Chapter 15. Navigating Between Screens

Routing is an essential part of any React web application. Without a router, the pages that correspond to URLs would be impossible to manage, making your application impossible to scale. React Native applications don't have URLs that map to pages, but you can implement navigation that's conceptually similar to routing URLs to pages.

We'll get started by thinking about how to divide a mobile application into screens and introduce the common terminology that's used with React Native navigation. Then we'll walk through several examples that demonstrate the navigational abilities of React Native.

Screen organization

Thinking in terms of screens is easy in web applications because you have a URL that points to each screen. Put differently, URLs make thinking about screen organization natural and easy. Take the URLs away and suddenly screen organization becomes more difficult.
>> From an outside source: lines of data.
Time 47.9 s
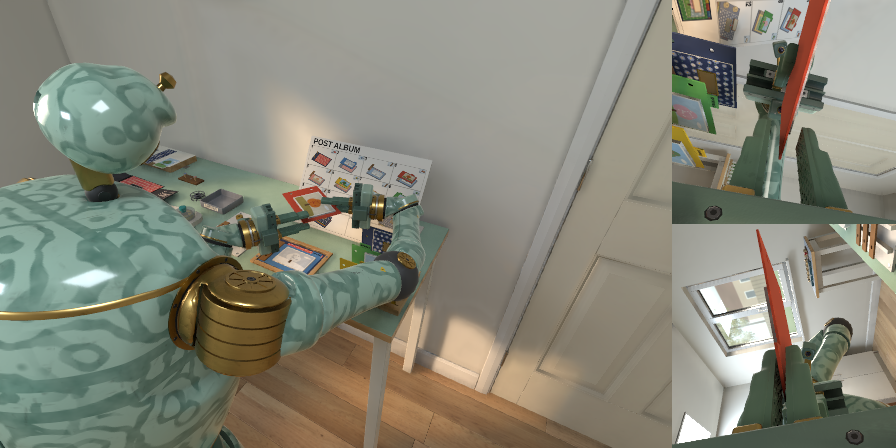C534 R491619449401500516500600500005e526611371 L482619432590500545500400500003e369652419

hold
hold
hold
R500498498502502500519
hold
Imagine trying to build screen transitions in a mobile application without the page abstraction that we take for granted in web interfaces. You would have to build your own abstraction that ensures that each component for each screen is rendered, and subsequently removed once the user moves away from the page. Not ideal.
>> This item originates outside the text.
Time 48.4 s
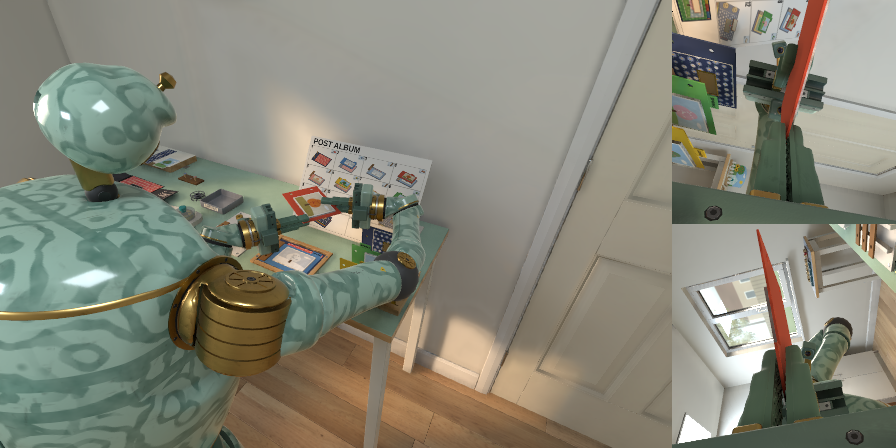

But, you really want to work with some kind of page because that's what you're used to working with when building React applications for the web, right? In the following section, we'll cover the terminology used in React Native that helps make this happen. The real challenge is simply coming up with the correct screens. It's challenging because there aren't URLs in the traditional sense. However, just pretend that there are URLs; this will help you decompose your app content into the correct screens.